Entre Retratos e Paisagens – Deolinda Aguiar

dez 2013

QUALCASA
São Paulo . SP

ROUPAS QUE ANDAM SOZINHAS

Roupas


Estamos vestidos do primeiro ao último momento de nossas vidas. As roupas são membranas que nos protegem e separam do mundo, cascas intimamente ligadas ao corpo que inevitavelmente apreendem suas marcas. Estão impregnadas de cheiros,  aderem ao formato, brincamos que, de tanto uso, algumas andam por aí sozinhas.  Tornam-se imantadas. Se desfizéssemos as tramas desses tecidos, retirássemos sua utilidade de vedar, o que as fibras que sobrassem revelariam?
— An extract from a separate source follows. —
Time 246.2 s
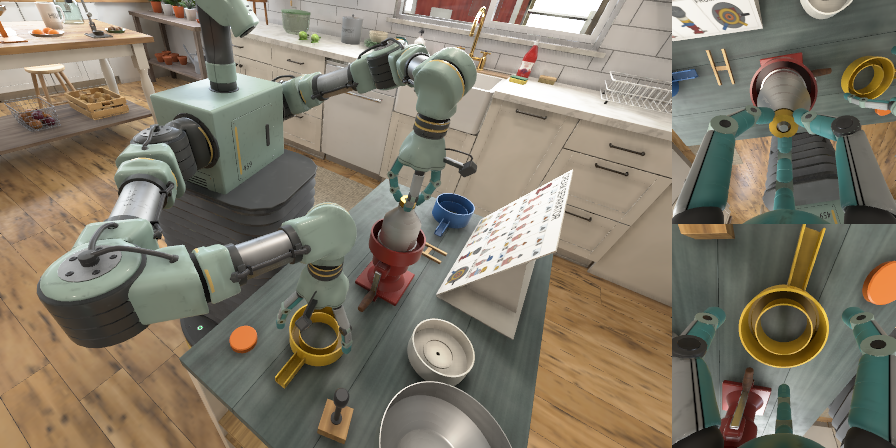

É lá no interior dos fios que se escondem as lembranças? Onde ficam os gestos que se foram, o sol que tomamos. O suor de todo o trabalho pra onde vai?

Autorretrato


Existem muitas maneiras de se fazer um autorretrato. Fotografar-se em frente a um espelho é apenas uma delas. É possível falar de si mesmo contornando o próprio semblante. Assim como se apresenta nítido o corpo na cama vazia, no espaço vago na mesa de jantar, muita coisa se desenha nos objetos pessoais que foram elegidos, mantidos com apreço e depois deixados.  Mesmo com o corpo do artista ausente é possível falar da sua subjetividade. As vezes é  até mais honesto, brutal e direto evitar o próprio corpo e apresentar outras evidências.

Mundos


A representação já foi diferente. A tela era uma janela para uma virtualidade, depois se tornou superfície, a coisa em si mesma.  Mais adiante ela passou a negociar um espaço em comum fazendo um trânsito entre dois mundos. A obra de arte então faz alusão a um mundo de significados depois retorna  ao mundo em comum. Quatro bolsos que restaram de um casaco são justapostos e formam uma paisagem. Depois voltam a ser apenas bolsos que antes se escondiam e foram revelados. Um cinto antes que contornava o volume da cintura se planifica em linha e torna a ser apenas um cinto. Mas eis que algo impossível acontece na sala, animadas pelo mundo de lá, as roupas andam sozinhas.